The World Health Organization emphasizes that building climate-resilient and low-carbon health systems requires transformational change beyond merely recovering from climate shocks. With adequate support and agency, a climate-smart health workforce can lead this transformation. In Cambodia, health workers coordinated with community leaders and local authorities during flood response, demonstrating the power of locally driven action.

Three strategies for a climate-smart health workforce

A climate-smart health workforce ensures that people have access to essential health care, even in the face of climate-related disasters and diseases. To build this workforce, governments, development partners, and other stakeholders must prioritize three key strategies.

1. Increase, sustain, and retain health workers. There is a projected shortage of 18 million health workers by 2030. Many left the profession during the COVID-19 pandemic due to factors such as fear of infection, high stress, burnout, and poor working conditions. Furthermore, fewer young people are pursuing health careers, exacerbating the crisis.

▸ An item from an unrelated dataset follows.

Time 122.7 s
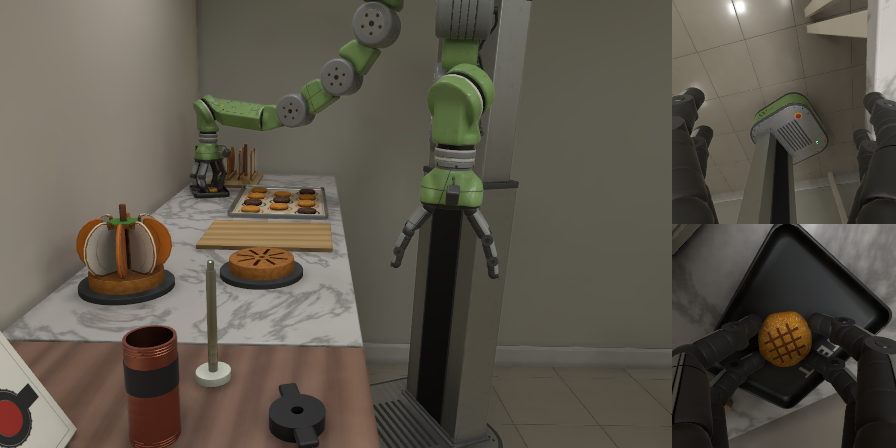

As WHO revises the Global Code of Practice on the International Recruitment of Health Personnel, the enhanced code must consider climate-related threats and their implications on health worker migration.

Moreover, retaining health workers, particularly in underserved and climate-vulnerable regions, is critical. Creating enabling environments where health workers feel supported, valued, and equipped to perform their duties enhances motivation and retention.

2. Educate and train health workers to be climate-smart. Despite the growing recognition of climate change as a health issue, most health professionals feel ill-prepared to address climate-related health challenges. A 2020 survey by the International Federation of Medical Students’ Association found that only 15% of medical schools worldwide include climate and health in their curricula.

To bridge this gap, various climate-health competency frameworks have emerged, recommending integrating mitigation and adaptation strategies into clinical care and health care management. The Global Consortium on Climate and Health Education has trained thousands of professionals worldwide through online climate and health courses focused on knowledge and solutions.

3. Protect health workers from climate-related risks. As they protect population health, health workers must also be protected from the direct and indirect effects of climate-related events. After Australia’s 2019-2020 bushfires, recovery grants enabled health workers to gain training that improved their self-efficacy and well-being.

Providing mental health support, occupational hazard protection, and safe working conditions is essential to prevent burnout, reduce turnover, and address staffing shortages. Without such safeguards, the resilience of the health workforce — and the health system itself — will be compromised.

A climate-smart health workforce does more than protect lives during emergencies — it strengthens the foundations of health systems, ensuring that communities remain resilient in the face of an unpredictable climate. Urgent investments and coordinated actions are needed to equip health workers with the knowledge, skills, and capacities to protect our communities — now and in the future.